Dyestuff: Two-level random-intercepts model

Table of Contents

Dyestuff: Random-Intercepts model

Dyestuff example included with lme4 involves a random-intercepts model of yield in different batches of production of chemicals. Level-1 is response and level-2 is batch

\[ y_{i}^{1} = \Lambda_{i,j}^{1,2} \times \eta_j^{2}+ e_{i}, \]

\[ e_i^{1} \sim N(0, \Theta) \] \[ \eta_{j}^2 \sim N(\alpha^{2}, \Psi^{2,2}) \]

xxM Model Matrices

Level-1 (Response): Within matrices

Residual Covariance Matrix

We have a single dependent variable and hence a single parameter level-1 residual variance \( (\Theta_{1,1}) \) at level-1. Hence, the residual covariance or theta matrix is a (1×1) matrix:

\[
\Theta^{1,1} =
\begin{bmatrix}
\theta^{1,1}_{1,1}
\end{bmatrix}
\]

Level-2 (Batch): Within Matrices

At level-2, we have a single latent variable: Random-intercept of yield.

Latent Means

With a single latent variable, the latent variable mean matrix is a (1×1) matrix:

\[
\alpha^2 =
\begin{bmatrix}
\alpha^2_1
\end{bmatrix}
\]

\( (\alpha^2_1) \) is the mean of the intercept for yield.
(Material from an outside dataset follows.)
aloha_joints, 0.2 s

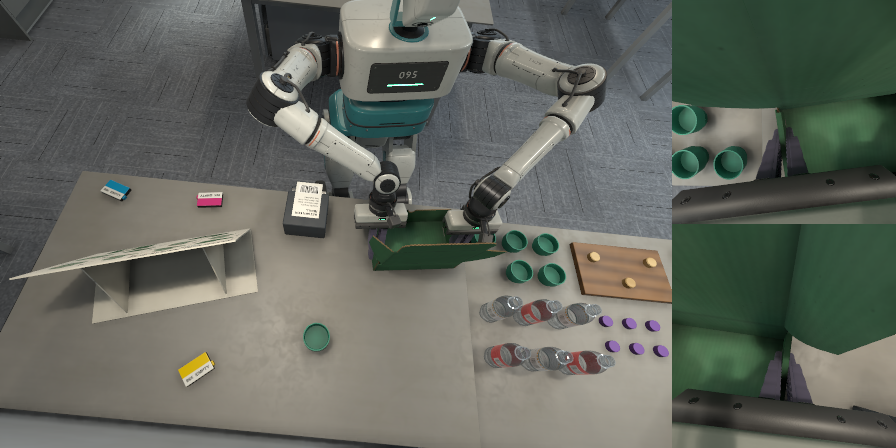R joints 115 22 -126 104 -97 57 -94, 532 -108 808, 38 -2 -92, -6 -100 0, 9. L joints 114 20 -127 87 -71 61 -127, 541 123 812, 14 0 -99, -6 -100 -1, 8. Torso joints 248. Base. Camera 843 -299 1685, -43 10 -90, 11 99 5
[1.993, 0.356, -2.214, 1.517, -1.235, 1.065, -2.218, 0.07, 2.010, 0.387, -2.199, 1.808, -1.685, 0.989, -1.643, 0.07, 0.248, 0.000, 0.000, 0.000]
Latent Factor Covariance Matrix

The latent covariance matrix is a (1×1) matrix with single variance of the intercept:

\[
\Psi^{2,2}=
\begin{bmatrix}
\psi_{1,1}^{2,2}
\end{bmatrix}
\]

Across level matrices: Batch to Response

Across-level factor-loading matrix

The factor-loading matrix \( (\Lambda^{1,2}) \) has a single element fixed to 1.0.

\[
\Lambda^{1,2} =
\begin{bmatrix}
1.0_{i,j}^{1,2}
\end{bmatrix}
\]

Path Diagram

(insert diagram)

Code Listing

xxMSAS: Proc MixedR: lmer

xxM

Load xxM

xxM library needs to be loaded first.

library(xxm)

Prepare R datasets

For this analysis, we use data packaged with lme4.
For analysis with xxM separate response and batch datasets are created as follows:

library(lme4)

## Loading required package: lattice
## Loading required package: Matrix

### Creating datasets for xxM
convert.magic1 <- function(obj, types) {
    out <- lapply(1:length(obj), FUN = function(i) {
        FUN1 <- switch(types[i], character = as.character, numeric = as.numeric, 
            factor = as.factor, integer = as.integer)
        FUN1(obj[, i])
    })
    names(out) <- colnames(obj)
    as.data.frame(out)
}
ds <- Dyestuff
# assign proper names
names(ds) <- c("batch", "yield")
# create a two-level dataset with response as level-1 and batch as level-2.
# create an ID column for the 'response' level with the same column name
ds$response <- 1:nrow(ds)
# Ensure that the first column is the ID column (for)response)
response <- ds[c("response", "batch", "yield")]
# ID columns (response and batch) must be integer, Outcome must be numeric.
response <- convert.magic1(response, c("integer", "integer", "numeric"))
# create level-2 dataset.
batch <- data.frame(batch = unique(response$batch))
str(response)

## 'data.frame':    30 obs. of  3 variables:
##  $ response: int  1 2 3 4 5 6 7 8 9 10 ...
##  $ batch   : int  1 1 1 1 1 2 2 2 2 2 ...
##  $ yield   : num  1545 1440 1440 1520 1580 ...

str(batch)

## 'data.frame':    6 obs. of  1 variable:
##  $ batch: int  1 2 3 4 5 6

response dataset includes the following columns:

  • response Unique response IDs (integer)
  • batch IDs for the parent level (integer)
  • yield the dependent varaible (numeric)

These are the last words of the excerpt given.